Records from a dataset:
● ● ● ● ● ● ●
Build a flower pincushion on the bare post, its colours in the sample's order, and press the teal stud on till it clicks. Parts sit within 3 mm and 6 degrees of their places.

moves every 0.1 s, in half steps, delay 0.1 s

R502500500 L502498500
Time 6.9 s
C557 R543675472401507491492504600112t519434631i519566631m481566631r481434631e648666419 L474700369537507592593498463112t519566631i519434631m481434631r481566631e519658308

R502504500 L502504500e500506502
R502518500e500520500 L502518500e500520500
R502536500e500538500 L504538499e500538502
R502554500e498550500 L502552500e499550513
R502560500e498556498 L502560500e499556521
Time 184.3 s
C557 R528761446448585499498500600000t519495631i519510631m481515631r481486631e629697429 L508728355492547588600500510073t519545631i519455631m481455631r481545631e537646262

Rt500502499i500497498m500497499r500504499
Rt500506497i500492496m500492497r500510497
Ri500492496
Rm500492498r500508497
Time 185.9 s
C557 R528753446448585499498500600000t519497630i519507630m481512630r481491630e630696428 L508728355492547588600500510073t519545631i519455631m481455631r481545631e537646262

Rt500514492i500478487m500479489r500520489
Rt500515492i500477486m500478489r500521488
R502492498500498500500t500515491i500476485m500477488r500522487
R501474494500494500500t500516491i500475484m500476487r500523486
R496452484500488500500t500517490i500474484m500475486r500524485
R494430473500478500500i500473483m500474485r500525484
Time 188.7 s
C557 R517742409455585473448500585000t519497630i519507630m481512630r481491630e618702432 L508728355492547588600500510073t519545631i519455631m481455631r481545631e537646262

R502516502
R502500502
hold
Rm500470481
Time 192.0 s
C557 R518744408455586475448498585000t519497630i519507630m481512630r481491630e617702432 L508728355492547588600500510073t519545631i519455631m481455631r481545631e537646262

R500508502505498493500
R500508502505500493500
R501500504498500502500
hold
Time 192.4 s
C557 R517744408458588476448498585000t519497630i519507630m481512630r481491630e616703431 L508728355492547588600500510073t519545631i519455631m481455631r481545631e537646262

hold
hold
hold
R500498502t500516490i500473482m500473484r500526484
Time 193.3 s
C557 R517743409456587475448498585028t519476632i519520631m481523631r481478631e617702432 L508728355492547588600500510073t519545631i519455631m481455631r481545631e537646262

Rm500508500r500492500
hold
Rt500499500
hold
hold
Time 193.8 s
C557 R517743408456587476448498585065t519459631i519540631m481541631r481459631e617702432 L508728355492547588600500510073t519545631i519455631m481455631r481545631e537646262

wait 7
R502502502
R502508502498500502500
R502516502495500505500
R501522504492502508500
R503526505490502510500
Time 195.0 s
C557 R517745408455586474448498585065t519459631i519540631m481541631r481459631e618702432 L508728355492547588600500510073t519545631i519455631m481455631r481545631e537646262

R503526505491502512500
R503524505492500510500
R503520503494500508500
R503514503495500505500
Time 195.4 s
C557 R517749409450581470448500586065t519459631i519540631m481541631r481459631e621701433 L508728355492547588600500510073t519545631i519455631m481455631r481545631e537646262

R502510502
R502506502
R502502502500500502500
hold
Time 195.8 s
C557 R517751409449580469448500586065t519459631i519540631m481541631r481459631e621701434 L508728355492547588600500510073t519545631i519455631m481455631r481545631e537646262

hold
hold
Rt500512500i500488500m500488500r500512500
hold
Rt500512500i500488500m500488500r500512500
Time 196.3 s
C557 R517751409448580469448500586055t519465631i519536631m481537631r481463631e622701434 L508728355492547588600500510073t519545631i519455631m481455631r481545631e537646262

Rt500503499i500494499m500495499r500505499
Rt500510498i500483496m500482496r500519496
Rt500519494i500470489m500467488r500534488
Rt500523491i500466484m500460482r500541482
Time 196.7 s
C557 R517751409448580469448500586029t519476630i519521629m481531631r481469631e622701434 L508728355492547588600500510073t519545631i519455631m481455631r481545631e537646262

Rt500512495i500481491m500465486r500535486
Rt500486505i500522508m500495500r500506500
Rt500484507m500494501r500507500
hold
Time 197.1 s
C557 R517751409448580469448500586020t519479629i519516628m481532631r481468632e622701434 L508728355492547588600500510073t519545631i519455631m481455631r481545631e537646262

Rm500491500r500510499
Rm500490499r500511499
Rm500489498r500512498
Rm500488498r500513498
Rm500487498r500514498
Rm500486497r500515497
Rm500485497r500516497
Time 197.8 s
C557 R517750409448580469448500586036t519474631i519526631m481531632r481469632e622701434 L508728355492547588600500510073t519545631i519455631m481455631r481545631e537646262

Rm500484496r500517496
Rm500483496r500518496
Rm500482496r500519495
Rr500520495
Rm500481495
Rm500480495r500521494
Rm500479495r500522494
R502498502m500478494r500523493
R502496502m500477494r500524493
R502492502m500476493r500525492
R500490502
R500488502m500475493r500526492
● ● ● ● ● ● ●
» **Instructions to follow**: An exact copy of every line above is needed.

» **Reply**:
Build a flower pincushion on the bare post, its colours in the sample's order, and press the teal stud on till it clicks. Parts sit within 3 mm and 6 degrees of their places.

moves every 0.1 s, in half steps, delay 0.1 s

R502500500 L502498500
Time 6.9 s
C557 R543675472401507491492504600112t519434631i519566631m481566631r481434631e648666419 L474700369537507592593498463112t519566631i519434631m481434631r481566631e519658308

R502504500 L502504500e500506502
R502518500e500520500 L502518500e500520500
R502536500e500538500 L504538499e500538502
R502554500e498550500 L502552500e499550513
R502560500e498556498 L502560500e499556521
Time 184.3 s
C557 R528761446448585499498500600000t519495631i519510631m481515631r481486631e629697429 L508728355492547588600500510073t519545631i519455631m481455631r481545631e537646262

Rt500502499i500497498m500497499r500504499
Rt500506497i500492496m500492497r500510497
Ri500492496
Rm500492498r500508497
Time 185.9 s
C557 R528753446448585499498500600000t519497630i519507630m481512630r481491630e630696428 L508728355492547588600500510073t519545631i519455631m481455631r481545631e537646262

Rt500514492i500478487m500479489r500520489
Rt500515492i500477486m500478489r500521488
R502492498500498500500t500515491i500476485m500477488r500522487
R501474494500494500500t500516491i500475484m500476487r500523486
R496452484500488500500t500517490i500474484m500475486r500524485
R494430473500478500500i500473483m500474485r500525484
Time 188.7 s
C557 R517742409455585473448500585000t519497630i519507630m481512630r481491630e618702432 L508728355492547588600500510073t519545631i519455631m481455631r481545631e537646262

R502516502
R502500502
hold
Rm500470481
Time 192.0 s
C557 R518744408455586475448498585000t519497630i519507630m481512630r481491630e617702432 L508728355492547588600500510073t519545631i519455631m481455631r481545631e537646262

R500508502505498493500
R500508502505500493500
R501500504498500502500
hold
Time 192.4 s
C557 R517744408458588476448498585000t519497630i519507630m481512630r481491630e616703431 L508728355492547588600500510073t519545631i519455631m481455631r481545631e537646262

hold
hold
hold
R500498502t500516490i500473482m500473484r500526484
Time 193.3 s
C557 R517743409456587475448498585028t519476632i519520631m481523631r481478631e617702432 L508728355492547588600500510073t519545631i519455631m481455631r481545631e537646262

Rm500508500r500492500
hold
Rt500499500
hold
hold
Time 193.8 s
C557 R517743408456587476448498585065t519459631i519540631m481541631r481459631e617702432 L508728355492547588600500510073t519545631i519455631m481455631r481545631e537646262

wait 7
R502502502
R502508502498500502500
R502516502495500505500
R501522504492502508500
R503526505490502510500
Time 195.0 s
C557 R517745408455586474448498585065t519459631i519540631m481541631r481459631e618702432 L508728355492547588600500510073t519545631i519455631m481455631r481545631e537646262

R503526505491502512500
R503524505492500510500
R503520503494500508500
R503514503495500505500
Time 195.4 s
C557 R517749409450581470448500586065t519459631i519540631m481541631r481459631e621701433 L508728355492547588600500510073t519545631i519455631m481455631r481545631e537646262

R502510502
R502506502
R502502502500500502500
hold
Time 195.8 s
C557 R517751409449580469448500586065t519459631i519540631m481541631r481459631e621701434 L508728355492547588600500510073t519545631i519455631m481455631r481545631e537646262

hold
hold
Rt500512500i500488500m500488500r500512500
hold
Rt500512500i500488500m500488500r500512500
Time 196.3 s
C557 R517751409448580469448500586055t519465631i519536631m481537631r481463631e622701434 L508728355492547588600500510073t519545631i519455631m481455631r481545631e537646262

Rt500503499i500494499m500495499r500505499
Rt500510498i500483496m500482496r500519496
Rt500519494i500470489m500467488r500534488
Rt500523491i500466484m500460482r500541482
Time 196.7 s
C557 R517751409448580469448500586029t519476630i519521629m481531631r481469631e622701434 L508728355492547588600500510073t519545631i519455631m481455631r481545631e537646262

Rt500512495i500481491m500465486r500535486
Rt500486505i500522508m500495500r500506500
Rt500484507m500494501r500507500
hold
Time 197.1 s
C557 R517751409448580469448500586020t519479629i519516628m481532631r481468632e622701434 L508728355492547588600500510073t519545631i519455631m481455631r481545631e537646262

Rm500491500r500510499
Rm500490499r500511499
Rm500489498r500512498
Rm500488498r500513498
Rm500487498r500514498
Rm500486497r500515497
Rm500485497r500516497
Time 197.8 s
C557 R517750409448580469448500586036t519474631i519526631m481531632r481469632e622701434 L508728355492547588600500510073t519545631i519455631m481455631r481545631e537646262

Rm500484496r500517496
Rm500483496r500518496
Rm500482496r500519495
Rr500520495
Rm500481495
Rm500480495r500521494
Rm500479495r500522494
R502498502m500478494r500523493
R502496502m500477494r500524493
R502492502m500476493r500525492
R500490502
R500488502m500475493r500526492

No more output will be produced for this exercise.